Des pages auto-censurées ou cachées dans le coffre-fort de Gallimard

Les enquêteurs s'intéressent à différents écrits de Matzneff, aujourd'hui âgé de 83 ans, afin de rechercher de potentielles victimes. L'écrivain avait en effet raconté de manière quasi quotidienne ses activités les plus intimes dans des journaux qui concernent les années 1953 à 1988 puis 2007 à 2018. Des récits qui ont été publiés. Dans ses Carnets noirs, parus en 2009, Gabriel Matzneff relevait que manquait à l'appel son "journal intime de 1989 à 2006 (…), dix-huit années où je pétais le feu, ai vécu mille aventures, prenais beaucoup de notes". Dans un ouvrage ultérieur, La Jeune Moabite, paru en 2017, il expliquait que ces pages étaient "présentement enfouies dans le coffre-fort d'Antoine Gallimard". Les éditions Gallimard ont fait l'objet d'une perquisition le 12 février.

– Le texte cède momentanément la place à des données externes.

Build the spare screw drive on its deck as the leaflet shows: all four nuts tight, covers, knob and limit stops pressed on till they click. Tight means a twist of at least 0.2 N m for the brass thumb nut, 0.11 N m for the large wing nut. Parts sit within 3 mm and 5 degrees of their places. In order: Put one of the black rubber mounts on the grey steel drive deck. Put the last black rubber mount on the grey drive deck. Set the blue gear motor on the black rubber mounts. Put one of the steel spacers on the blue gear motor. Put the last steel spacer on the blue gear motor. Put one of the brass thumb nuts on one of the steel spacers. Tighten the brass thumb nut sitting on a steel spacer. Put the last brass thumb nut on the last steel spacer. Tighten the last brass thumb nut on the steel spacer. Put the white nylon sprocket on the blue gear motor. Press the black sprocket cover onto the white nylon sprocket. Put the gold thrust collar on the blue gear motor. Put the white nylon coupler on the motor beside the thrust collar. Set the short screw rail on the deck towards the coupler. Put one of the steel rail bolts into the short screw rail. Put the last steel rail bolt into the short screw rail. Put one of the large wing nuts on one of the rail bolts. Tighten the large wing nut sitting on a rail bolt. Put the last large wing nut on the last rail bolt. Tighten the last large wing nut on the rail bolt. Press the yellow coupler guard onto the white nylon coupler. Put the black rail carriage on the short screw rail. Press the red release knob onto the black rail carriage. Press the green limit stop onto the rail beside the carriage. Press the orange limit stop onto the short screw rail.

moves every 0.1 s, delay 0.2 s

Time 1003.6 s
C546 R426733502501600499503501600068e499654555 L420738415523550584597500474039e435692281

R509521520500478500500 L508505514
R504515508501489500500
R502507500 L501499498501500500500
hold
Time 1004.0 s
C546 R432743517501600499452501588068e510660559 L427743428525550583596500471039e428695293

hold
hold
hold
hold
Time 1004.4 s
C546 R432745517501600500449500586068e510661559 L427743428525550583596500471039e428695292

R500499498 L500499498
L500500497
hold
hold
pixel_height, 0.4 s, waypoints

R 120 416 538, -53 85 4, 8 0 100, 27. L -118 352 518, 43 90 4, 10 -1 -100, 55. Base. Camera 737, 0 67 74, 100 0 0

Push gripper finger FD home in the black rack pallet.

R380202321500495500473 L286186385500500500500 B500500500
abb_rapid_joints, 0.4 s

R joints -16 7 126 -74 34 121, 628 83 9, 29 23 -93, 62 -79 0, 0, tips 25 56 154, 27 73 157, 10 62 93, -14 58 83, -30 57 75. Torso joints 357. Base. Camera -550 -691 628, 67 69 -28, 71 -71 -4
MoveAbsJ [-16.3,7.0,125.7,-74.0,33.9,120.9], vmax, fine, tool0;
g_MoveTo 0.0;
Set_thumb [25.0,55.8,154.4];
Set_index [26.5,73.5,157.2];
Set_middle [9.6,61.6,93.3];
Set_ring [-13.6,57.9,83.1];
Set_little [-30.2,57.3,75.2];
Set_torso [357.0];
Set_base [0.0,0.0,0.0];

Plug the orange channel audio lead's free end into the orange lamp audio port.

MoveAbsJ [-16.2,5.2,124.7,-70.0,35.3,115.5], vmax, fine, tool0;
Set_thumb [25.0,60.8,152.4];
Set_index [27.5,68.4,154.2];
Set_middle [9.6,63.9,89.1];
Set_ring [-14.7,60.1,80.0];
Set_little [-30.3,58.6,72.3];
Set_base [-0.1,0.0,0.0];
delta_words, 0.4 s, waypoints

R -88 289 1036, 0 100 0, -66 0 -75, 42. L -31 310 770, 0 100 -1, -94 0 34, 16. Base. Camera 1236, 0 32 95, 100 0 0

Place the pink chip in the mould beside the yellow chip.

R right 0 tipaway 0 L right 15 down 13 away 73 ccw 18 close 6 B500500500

Gabriel Matzneff racontait aussi que n'étaient pas parues "deux cents pages censurées" pourtant "prêtes à la publication" de certains journaux intimes concernant les années 1974 à 1986. Dans un entretien avec le site Biffures, désormais hors ligne, en 2008, l'auteur attribuait cette "autocensure" au potentiel "spécialement scandaleux" de ces passages. Des passages que l'écrivain n'a jamais renié et dont l'attirance pour les "moins de 16 ans" et le tourisme sexuel avec de jeunes garçons en Asie a, pendant longtemps, a été toléré voire encensé dans le monde littéraire parisien.